Depuis Florence et Porto Alegre, nous participons au réseau NoVox, qui a vocation à constituer en Europe et au-delà une alliance des « sans » (sans-papiers, sans logis, sans revenu, sans terre...) et à imposer leur présence et leur parole dans les grandes rencontres internationales de l’ « altermondialisation ». En vue du Forum Social Européen de Saint-Denis de novembre prochain, nous préparons deux semaines d’action en avril et en octobre. À l’issue de la seconde, le 30 octobre, nous participerons, partout où c’est possible, à la journée d’action annuelle pour le revenu garanti en Europe.
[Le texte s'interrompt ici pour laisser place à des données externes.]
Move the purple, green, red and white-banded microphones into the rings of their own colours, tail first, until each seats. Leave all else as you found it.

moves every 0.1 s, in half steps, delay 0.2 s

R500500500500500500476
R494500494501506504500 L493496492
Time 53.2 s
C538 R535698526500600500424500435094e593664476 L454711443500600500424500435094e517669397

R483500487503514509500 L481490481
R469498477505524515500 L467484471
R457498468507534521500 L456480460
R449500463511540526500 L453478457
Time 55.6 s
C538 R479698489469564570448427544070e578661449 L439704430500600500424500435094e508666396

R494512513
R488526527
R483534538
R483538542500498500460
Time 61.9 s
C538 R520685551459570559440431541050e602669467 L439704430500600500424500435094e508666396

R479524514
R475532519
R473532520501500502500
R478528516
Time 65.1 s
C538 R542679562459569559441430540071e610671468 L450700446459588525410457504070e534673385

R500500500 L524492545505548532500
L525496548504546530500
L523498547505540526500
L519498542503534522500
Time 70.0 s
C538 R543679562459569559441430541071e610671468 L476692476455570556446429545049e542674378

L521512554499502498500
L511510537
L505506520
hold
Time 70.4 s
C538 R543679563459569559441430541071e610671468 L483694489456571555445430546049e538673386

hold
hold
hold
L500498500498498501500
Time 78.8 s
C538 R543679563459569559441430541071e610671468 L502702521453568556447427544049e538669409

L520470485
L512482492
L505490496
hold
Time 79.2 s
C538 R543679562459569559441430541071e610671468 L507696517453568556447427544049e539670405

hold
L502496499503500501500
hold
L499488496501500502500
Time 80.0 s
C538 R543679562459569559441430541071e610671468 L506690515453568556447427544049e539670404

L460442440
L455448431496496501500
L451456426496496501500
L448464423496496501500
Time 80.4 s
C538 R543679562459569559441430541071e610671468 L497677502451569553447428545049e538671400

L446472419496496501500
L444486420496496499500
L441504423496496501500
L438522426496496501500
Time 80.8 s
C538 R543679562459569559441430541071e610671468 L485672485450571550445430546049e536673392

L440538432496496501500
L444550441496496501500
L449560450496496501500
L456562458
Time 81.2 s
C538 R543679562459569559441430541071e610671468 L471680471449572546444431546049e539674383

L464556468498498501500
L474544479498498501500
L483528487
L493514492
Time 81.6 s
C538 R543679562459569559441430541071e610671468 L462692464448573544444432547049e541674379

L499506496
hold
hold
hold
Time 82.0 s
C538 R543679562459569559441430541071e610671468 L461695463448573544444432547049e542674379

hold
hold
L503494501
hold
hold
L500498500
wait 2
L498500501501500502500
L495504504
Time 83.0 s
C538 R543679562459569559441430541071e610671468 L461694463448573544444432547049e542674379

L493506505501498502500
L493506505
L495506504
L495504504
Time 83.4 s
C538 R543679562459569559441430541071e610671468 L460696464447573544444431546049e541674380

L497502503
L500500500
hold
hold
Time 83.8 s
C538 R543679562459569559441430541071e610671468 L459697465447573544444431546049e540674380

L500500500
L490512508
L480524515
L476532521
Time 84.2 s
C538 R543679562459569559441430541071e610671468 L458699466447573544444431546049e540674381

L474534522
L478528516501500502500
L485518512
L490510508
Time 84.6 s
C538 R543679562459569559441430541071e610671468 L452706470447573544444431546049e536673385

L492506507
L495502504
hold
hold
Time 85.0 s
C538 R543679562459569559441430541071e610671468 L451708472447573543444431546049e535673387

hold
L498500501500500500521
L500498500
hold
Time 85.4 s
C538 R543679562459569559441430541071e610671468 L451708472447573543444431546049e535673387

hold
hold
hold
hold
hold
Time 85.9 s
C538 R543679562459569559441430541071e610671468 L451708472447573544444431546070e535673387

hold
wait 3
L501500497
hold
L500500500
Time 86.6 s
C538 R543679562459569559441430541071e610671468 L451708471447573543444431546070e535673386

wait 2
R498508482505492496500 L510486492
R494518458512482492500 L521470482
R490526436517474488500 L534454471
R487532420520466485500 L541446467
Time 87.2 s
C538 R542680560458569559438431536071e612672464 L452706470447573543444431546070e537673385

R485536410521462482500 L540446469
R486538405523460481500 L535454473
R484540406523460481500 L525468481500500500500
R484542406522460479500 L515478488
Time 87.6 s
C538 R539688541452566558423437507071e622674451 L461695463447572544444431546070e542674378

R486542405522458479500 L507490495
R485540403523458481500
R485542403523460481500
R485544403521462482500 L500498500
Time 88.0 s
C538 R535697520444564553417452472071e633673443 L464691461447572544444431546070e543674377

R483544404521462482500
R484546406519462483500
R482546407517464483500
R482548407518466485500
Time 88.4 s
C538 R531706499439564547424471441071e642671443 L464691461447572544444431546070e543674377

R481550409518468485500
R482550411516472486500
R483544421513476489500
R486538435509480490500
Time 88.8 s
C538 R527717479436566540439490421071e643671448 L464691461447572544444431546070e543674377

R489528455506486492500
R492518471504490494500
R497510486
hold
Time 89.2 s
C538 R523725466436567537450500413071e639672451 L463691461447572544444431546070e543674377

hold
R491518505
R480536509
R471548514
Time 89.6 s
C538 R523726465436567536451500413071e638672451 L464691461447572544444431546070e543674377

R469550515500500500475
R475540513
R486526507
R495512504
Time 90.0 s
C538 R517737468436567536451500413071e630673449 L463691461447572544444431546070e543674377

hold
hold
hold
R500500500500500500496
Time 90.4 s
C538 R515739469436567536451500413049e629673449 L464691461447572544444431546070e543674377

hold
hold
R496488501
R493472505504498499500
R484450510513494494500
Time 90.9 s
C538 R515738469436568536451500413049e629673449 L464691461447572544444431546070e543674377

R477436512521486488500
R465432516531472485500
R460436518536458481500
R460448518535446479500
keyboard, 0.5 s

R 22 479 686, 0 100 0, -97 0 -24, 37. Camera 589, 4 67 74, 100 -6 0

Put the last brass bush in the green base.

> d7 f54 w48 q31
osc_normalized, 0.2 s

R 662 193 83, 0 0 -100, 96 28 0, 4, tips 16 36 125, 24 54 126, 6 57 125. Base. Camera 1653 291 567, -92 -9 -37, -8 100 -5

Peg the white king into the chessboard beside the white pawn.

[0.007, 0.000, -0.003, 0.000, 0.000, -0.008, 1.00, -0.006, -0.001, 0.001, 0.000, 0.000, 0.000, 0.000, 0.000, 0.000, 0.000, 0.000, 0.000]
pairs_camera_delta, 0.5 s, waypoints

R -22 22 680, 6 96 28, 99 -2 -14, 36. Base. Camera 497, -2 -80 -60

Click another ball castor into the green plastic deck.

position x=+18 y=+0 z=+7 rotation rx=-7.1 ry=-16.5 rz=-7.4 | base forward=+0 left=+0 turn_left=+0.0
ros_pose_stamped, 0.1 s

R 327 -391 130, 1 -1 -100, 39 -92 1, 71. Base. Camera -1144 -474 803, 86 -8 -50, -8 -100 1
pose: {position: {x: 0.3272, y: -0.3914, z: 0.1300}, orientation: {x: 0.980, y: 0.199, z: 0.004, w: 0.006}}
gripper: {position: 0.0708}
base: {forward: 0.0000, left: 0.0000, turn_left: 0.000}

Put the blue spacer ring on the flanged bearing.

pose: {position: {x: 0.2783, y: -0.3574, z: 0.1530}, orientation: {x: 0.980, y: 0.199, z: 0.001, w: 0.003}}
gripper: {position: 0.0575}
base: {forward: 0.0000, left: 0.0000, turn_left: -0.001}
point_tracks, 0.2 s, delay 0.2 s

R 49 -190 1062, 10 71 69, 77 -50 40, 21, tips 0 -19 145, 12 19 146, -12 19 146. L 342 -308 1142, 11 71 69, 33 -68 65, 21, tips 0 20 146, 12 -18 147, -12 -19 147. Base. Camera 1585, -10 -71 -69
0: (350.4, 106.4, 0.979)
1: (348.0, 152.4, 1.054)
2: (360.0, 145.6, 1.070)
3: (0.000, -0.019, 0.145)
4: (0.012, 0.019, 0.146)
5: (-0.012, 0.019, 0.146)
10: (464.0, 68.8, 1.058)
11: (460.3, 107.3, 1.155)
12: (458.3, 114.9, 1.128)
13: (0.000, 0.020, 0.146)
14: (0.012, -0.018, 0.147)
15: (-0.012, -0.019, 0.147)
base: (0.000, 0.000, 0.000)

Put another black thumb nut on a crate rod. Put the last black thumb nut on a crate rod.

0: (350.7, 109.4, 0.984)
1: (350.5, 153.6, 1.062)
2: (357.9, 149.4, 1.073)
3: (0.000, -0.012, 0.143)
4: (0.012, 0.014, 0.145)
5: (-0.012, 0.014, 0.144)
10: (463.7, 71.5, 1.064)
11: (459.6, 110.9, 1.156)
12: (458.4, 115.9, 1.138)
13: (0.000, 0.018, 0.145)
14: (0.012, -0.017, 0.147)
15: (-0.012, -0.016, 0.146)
3. Face à la tendance générale à l’ « activation des dépenses passives » qui tient lieu de politique sociale européenne, la difficulté à construire un mouvement tient beaucoup au fait que l’émergence de la précarité comme norme d’emploi reste le point aveugle d’une conception syndicale du travail (assimilé à l’emploi) et de son supposé envers, le chômage. Cette vision dominante commence pourtant à être partiellement remise en cause. Le développement des luttes de salariés précaires en France, ou, du côté syndical, la première grève générale contre les projets de restriction des droits des chômeurs et précaires en Espagne en juin 2002, tout comme les inéluctables débats tactiques au sein des luttes face à la multiplication des plans sociaux (la défense de l’emploi est-elle vraiment une forme praticable de préservation des garanties salariales ?) démontrent amplement que les intuitions et l’expérience des mouvements de chômeurs et précaires sont porteuses d’avenir, parce qu’elles articulent résistance à l’exploitation, critique de l’emploi et ouverture à un nouveau développement.